The routing, caching, and evaluation decisions that stopped model spend from scaling with usage.

Mudassar IqbalFounder and Principal Engineer, Valtair
Published 6 min read

LeadVector does account research with agents, and research is expensive if you let it be. Early on, cost scaled almost linearly with usage, which is the wrong shape for a product. This is a short account of the decisions that flattened that curve without hurting quality.

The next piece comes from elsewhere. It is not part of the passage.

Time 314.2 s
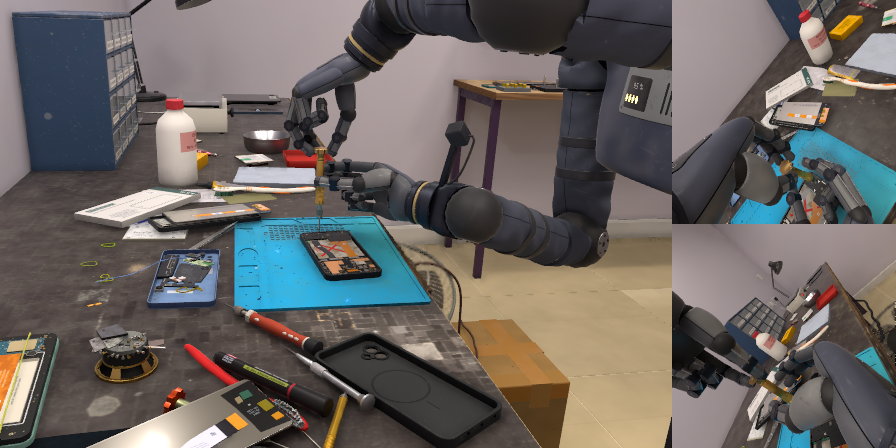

Route before you reach for the biggest model

Not every step needs the most capable model. We route by task: cheap models handle extraction and formatting, stronger models handle reasoning that actually needs them. Most of the volume runs on the cheaper path, and the expensive path is reserved for where it earns its cost.

Cache the work, not just the answer

Account research repeats. The same company gets looked at more than once, and much of the intermediate work can be reused. We cache at the level of research steps, not just final answers, so a second look at an account is mostly free.

Let evaluation catch regressions

Cost work is dangerous without evaluation, because it is easy to make something cheaper and quietly worse. Every routing or caching change runs against our evaluation set first, so we can see whether we saved money at the expense of quality.

What we would tell our past selves

  1. 01Put cost controls in the first architecture decision, not the last.
  2. 02Route by task; reserve the expensive model for reasoning that needs it.
  3. 03Cache intermediate work, not only final outputs.
  4. 04Gate every cost change behind evaluation.
  5. 05Track cost per job so the trend is visible before it is a problem.

Mudassar Iqbal

Founder and Principal Engineer, Valtair

Mudassar Iqbal is the founder of Valtair, where he designs, builds, and operates its products and client systems. He writes about what he learns shipping AI to production.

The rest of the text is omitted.